Not All Experts are Equal: Efficient Expert Pruning and Skipping for Mixture-of-Experts Large Language Models (2402.14800v2)

Published 22 Feb 2024 in cs.CL, cs.AI, and cs.LG

Abstract: A pivotal advancement in the progress of LLMs is the emergence of the Mixture-of-Experts (MoE) LLMs. Compared to traditional LLMs, MoE LLMs can achieve higher performance with fewer parameters, but it is still hard to deploy them due to their immense parameter sizes. Different from previous weight pruning methods that rely on specifically designed hardware, this paper mainly aims to enhance the deployment efficiency of MoE LLMs by introducing plug-and-play expert-level sparsification techniques. Specifically, we propose, for the first time to our best knowledge, post-training approaches for task-agnostic and task-specific expert pruning and skipping of MoE LLMs, tailored to improve deployment efficiency while maintaining model performance across a wide range of tasks. Extensive experiments show that our proposed methods can simultaneously reduce model sizes and increase the inference speed, while maintaining satisfactory performance. Data and code will be available at https://github.com/Lucky-Lance/Expert_Sparsity.

PDF HTML Abstract

Overview of Efficient Expert Pruning and Skipping in MoE LLMs

The paper "Not All Experts are Equal: Efficient Expert Pruning and Skipping for Mixture-of-Experts LLMs" presents a novel approach to enhance the deployment efficiency of Mixture-of-Experts (MoE) LLMs. MoE LLMs have shown promise due to their ability to achieve high performance with fewer parameters compared to dense models.

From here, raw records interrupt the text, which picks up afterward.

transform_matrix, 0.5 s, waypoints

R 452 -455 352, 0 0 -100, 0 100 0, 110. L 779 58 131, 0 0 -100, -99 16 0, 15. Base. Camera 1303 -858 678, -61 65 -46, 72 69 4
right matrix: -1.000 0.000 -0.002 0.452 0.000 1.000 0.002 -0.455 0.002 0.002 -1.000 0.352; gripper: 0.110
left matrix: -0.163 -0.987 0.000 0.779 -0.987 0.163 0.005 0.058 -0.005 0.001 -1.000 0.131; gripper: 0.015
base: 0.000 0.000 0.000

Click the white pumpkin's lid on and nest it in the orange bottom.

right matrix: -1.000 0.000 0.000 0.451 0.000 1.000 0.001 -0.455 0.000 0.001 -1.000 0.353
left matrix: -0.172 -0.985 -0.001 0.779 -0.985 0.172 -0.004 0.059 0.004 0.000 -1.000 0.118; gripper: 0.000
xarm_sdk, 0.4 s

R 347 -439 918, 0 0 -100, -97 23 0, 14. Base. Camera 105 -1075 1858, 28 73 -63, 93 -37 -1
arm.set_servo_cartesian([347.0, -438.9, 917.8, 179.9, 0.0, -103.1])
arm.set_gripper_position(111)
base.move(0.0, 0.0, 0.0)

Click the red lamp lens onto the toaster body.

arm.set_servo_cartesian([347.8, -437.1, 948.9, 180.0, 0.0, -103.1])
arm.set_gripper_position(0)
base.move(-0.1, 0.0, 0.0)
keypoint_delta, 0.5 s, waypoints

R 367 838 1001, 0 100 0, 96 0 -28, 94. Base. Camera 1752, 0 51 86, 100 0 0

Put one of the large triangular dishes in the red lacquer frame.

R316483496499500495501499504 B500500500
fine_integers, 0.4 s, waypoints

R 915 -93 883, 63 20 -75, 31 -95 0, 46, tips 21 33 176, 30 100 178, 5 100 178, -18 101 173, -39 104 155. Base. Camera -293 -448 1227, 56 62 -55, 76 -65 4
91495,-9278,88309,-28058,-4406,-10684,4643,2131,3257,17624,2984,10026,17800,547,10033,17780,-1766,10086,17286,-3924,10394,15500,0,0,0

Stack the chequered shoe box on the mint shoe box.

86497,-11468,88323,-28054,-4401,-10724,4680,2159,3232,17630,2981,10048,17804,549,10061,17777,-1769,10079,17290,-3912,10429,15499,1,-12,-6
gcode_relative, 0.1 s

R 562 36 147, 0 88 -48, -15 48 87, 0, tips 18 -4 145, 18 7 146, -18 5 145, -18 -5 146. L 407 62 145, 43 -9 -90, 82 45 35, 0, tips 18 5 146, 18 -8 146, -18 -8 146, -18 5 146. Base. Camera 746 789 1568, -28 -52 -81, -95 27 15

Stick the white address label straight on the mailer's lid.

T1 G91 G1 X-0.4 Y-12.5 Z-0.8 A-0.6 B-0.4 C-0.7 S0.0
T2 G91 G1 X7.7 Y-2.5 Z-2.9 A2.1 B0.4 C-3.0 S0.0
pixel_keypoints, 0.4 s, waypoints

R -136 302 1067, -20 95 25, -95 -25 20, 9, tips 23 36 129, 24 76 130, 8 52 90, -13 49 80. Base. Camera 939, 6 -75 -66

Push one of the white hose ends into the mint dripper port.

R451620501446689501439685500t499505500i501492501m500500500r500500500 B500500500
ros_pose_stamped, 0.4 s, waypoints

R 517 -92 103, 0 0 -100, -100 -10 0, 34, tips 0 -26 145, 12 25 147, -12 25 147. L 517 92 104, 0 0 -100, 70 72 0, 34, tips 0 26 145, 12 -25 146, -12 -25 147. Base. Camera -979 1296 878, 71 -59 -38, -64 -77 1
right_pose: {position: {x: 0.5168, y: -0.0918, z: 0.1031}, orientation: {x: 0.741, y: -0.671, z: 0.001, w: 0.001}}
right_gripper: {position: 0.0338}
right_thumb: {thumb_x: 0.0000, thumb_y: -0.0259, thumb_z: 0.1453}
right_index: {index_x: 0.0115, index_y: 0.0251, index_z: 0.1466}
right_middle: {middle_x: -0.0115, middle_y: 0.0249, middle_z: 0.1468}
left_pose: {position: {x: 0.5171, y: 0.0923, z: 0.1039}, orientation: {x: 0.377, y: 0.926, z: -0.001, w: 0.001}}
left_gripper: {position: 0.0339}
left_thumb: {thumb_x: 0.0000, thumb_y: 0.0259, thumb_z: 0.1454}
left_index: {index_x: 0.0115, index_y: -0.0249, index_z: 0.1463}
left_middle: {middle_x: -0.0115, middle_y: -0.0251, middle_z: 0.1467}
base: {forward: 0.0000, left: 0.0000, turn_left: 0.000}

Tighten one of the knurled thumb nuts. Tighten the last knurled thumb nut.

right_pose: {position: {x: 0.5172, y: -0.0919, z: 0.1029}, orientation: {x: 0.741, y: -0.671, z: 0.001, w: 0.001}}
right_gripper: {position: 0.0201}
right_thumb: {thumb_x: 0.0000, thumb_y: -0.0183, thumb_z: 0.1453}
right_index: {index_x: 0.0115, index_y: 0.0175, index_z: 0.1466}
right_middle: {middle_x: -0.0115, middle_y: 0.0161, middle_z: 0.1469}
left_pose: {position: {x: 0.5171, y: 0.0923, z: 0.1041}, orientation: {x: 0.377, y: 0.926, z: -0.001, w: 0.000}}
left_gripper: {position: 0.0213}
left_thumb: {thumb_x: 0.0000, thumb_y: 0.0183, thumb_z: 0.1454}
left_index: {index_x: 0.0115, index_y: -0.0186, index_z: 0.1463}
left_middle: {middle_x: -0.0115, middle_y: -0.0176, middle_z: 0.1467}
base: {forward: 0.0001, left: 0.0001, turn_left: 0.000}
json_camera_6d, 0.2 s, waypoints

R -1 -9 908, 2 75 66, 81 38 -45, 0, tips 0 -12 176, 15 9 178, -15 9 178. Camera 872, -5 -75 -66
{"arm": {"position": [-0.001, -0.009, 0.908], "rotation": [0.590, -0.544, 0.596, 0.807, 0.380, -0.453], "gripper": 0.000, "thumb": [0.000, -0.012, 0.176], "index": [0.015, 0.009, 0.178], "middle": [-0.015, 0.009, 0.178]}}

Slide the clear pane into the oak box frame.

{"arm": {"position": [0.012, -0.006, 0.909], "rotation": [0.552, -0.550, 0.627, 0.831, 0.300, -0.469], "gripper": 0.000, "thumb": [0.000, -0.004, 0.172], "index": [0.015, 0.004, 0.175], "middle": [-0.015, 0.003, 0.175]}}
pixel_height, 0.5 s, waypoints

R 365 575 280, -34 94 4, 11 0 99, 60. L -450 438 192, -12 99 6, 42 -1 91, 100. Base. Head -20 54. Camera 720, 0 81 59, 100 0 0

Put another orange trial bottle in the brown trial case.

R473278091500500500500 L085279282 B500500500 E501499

However, their substantial parameter sizes pose challenges for practical deployment.

Key Contributions

Expert-Level Sparsification:
- The paper introduces strategies for expert pruning and skipping, tailoring them to improve both deployment efficiency and inference speed, without compromising model performance.
- These methods are designed as post-training techniques, applicable in both task-agnostic and task-specific contexts.
Post-Training Expert Pruning:
- Unlike weight pruning methods requiring specific hardware, this approach efficiently reduces the number of active experts in an MoE model.
- The paper proposes a layer-wise enumeration method, considering the importance of experts based on reconstruction loss, allowing parameters to be pruned while maintaining competitive performance.
- For domain-specific tasks, calibration data are selected from related datasets to optimize pruning outcomes.
Dynamic Expert Skipping:
- Beyond static pruning, a dynamic method is introduced to skip certain experts during inference, optimizing on-the-fly computational demands.
- This dynamic approach complements expert pruning, contributing to a more refined and efficient deployment pipeline.

Experimental Outcomes

Performance Metrics:
- Experiments on MoE LLMs such as Mixtral 8x7B demonstrate significant reductions in memory consumption and inference speedup, especially when combining both pruning and skipping techniques.
- The pruned model with fewer experts shows a minimal performance drop (approximately 2.9 points for task-agnostic models with two experts pruned).
Generation Speed:
- The combined pruning and skipping approach achieved approximately 1.33× inference speedup over the unmodified model while running on fewer GPUs, highlighting a reduction in intercommunication overhead between GPUs.

Implications

The research indicates that focused expert pruning and dynamic skipping can lead to efficient utilization of MoE LLMs, requisite for practical application across diverse computational environments. By addressing both task-general and task-specific pruning, the paper broadens the applicability of these models beyond typical language tasks to domain-specific computations such as mathematical reasoning.

Future Directions

The paper opens avenues for integrating expert sparsification with other model optimization techniques, such as weight pruning and quantization, potentially enhancing efficiency further across varying scales of LLM architectures.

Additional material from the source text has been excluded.